Creating Community Connections: Tampon Tax Fund

Women in Prison, along with four other Women's Centres, has been successful in gaining funding from the Tampon Tax Fund to launch a new Community Connections Project

As a partnership, Women in Prison applied for this year's Tampon Tax Fund with Brighton Women's Centre, Anawim, Together Women and Nelson Trust. We are really pleased that with this funding we are able to take forward together this work to connect women in prisons with vital specialist community support services across the country, especially women's centres.

This was third time lucky for us, having applied to the Tampon Tax Fund the previous two years as a partnership of women's services. We would like to thank the Women's Resource Centre and others who have shone light on the need for this funding to be allocated to specialist women's charities, which the evidence shows are consistently best able to meet the needs of the women they serve.

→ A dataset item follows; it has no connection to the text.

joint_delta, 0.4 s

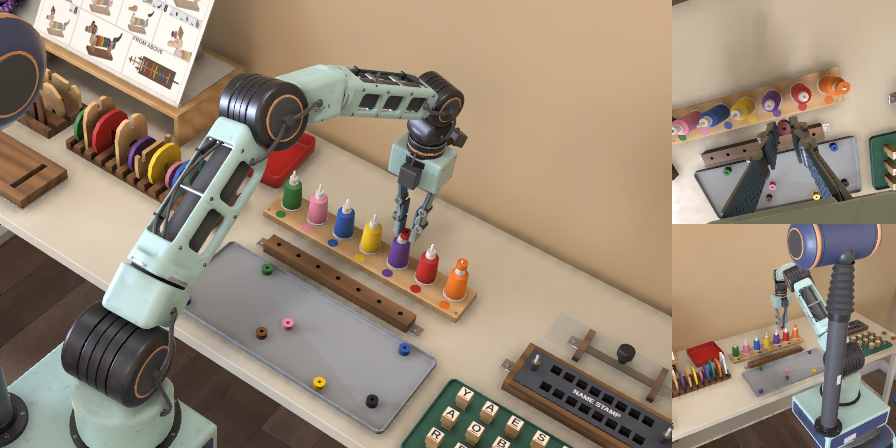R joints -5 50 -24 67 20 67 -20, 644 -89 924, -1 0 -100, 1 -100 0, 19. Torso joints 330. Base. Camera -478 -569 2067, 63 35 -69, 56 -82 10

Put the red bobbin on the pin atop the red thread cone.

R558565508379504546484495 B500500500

It is positive that this year more funding has been allocated to such specialist charities as we know that so many face a desperate funding situation, especially given the pressures of the pandemic. Services for women and girls have never been more needed and the case for sustainable funding (including that set out by the recent Women's Budget Group report on women's centres) is stronger than ever. It is extremely disappointing that the public spending decisions made in this week’s Spending Review have missed the opportunity to address this, while pledging to spend £4 billion on new prison places.

More about Creating Community Connections

The Creating Community Connections project aims to strengthen partnerships between a national network of women’s centres, prisons and women in custody to support women through custody to community. This will include providing trauma-responsive support to reduce reoffending and overall harm, increase women’s sense of safety and help them rebuild their lives.

The project will include building a national network of 10 Women’s Centre Link workers (linked directly to 13 women’s centres) to establish strong partnerships between women in prison, prison staff and women’s centres. The project includes developing a network of Women’s Centre Champions in prisons and working with women and staff in prisons to distribute good practice and access to specialist support in women’s centres across the country. This will help create connections with communities before women leave prison and as they are preparing for release. It will also result in a model of best practice to be replicated by other women’s centres across the UK, promoting a longer term legacy for the funding.